A Tempe software development startup that has developed a virtual reality education and life-improvement app has received a $400,000 Immersive Learning Fund grant from social media company Meta.

The app, called Retreat, offers instruction “through audio, visual and kinesthetic inputs” on life improvement, debuted on Dec. 1 on the MetaQuest store. It is the first app developed by virtual reality development company GeniusX, which was founded in 2020 in Tempe.

Courses on the platform cover subjects such as art and creativity, career and entrepreneurship, financial well being, holistic wellness, mindset and relationships. Users find and take the courses in an immersive virtual world, the company said.

GeniusX co-founder and CEO Nick Janicki said VR has huge potential to transform education.

“Research shows that students in VR are four times more focused than their peers in a traditional classroom environment,” Janicki said in a statement. “The potential for immersive technology to transform education is huge, and we are excited to be on the forefront.”

Retreat also earned its creators finalist status in the Rising VR Company of the Year category of the International VR Awards. The category is devoted to small businesses with proven business models, and finalists were chosen by the Academy of International Extended Reality steering board. The finalists were honored in Rotterdam, Netherlands, during the Immersive Tech Week event that concluded on Dec. 2.

GeniusX co-founder Lyle Maxson, who represented the company during the event, said the attention the Retreat app is getting gives his company a chance to inspire others in a new field.

“Outside of the internal goals within our company, we aim to inspire developers and creators to build meaningful content while immersive tech is in its infancy.

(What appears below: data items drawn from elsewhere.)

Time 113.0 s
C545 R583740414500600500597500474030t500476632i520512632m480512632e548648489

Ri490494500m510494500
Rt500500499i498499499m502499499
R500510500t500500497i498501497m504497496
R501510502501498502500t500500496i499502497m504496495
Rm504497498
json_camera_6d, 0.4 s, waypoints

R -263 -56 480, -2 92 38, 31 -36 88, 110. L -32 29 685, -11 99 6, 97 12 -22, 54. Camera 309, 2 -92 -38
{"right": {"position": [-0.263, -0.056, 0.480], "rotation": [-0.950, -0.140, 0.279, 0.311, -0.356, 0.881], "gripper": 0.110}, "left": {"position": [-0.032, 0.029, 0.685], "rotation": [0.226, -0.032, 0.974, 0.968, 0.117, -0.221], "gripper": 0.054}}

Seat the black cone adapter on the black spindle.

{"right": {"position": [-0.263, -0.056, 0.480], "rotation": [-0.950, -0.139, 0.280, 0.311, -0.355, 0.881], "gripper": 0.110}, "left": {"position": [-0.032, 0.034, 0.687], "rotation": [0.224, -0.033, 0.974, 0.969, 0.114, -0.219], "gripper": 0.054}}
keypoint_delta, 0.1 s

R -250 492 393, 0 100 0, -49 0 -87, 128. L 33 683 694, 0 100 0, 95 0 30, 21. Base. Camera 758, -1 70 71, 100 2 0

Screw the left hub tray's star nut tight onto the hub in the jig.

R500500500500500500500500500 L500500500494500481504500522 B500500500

Being ranked among finalists highlights our example of what's possible in the hopes that others will step in to build content that further uplifts humanity," Maxson said in a statement.

Meta is the parent company of Facebook. It changed its name in 2021 to reflect a shift in the company's focus to more immersive technologies and the virtual-reality world it calls the Metaverse. The company says its grants are meant to help develop the next generation of Metaverse creators and drive the evolution of social technology.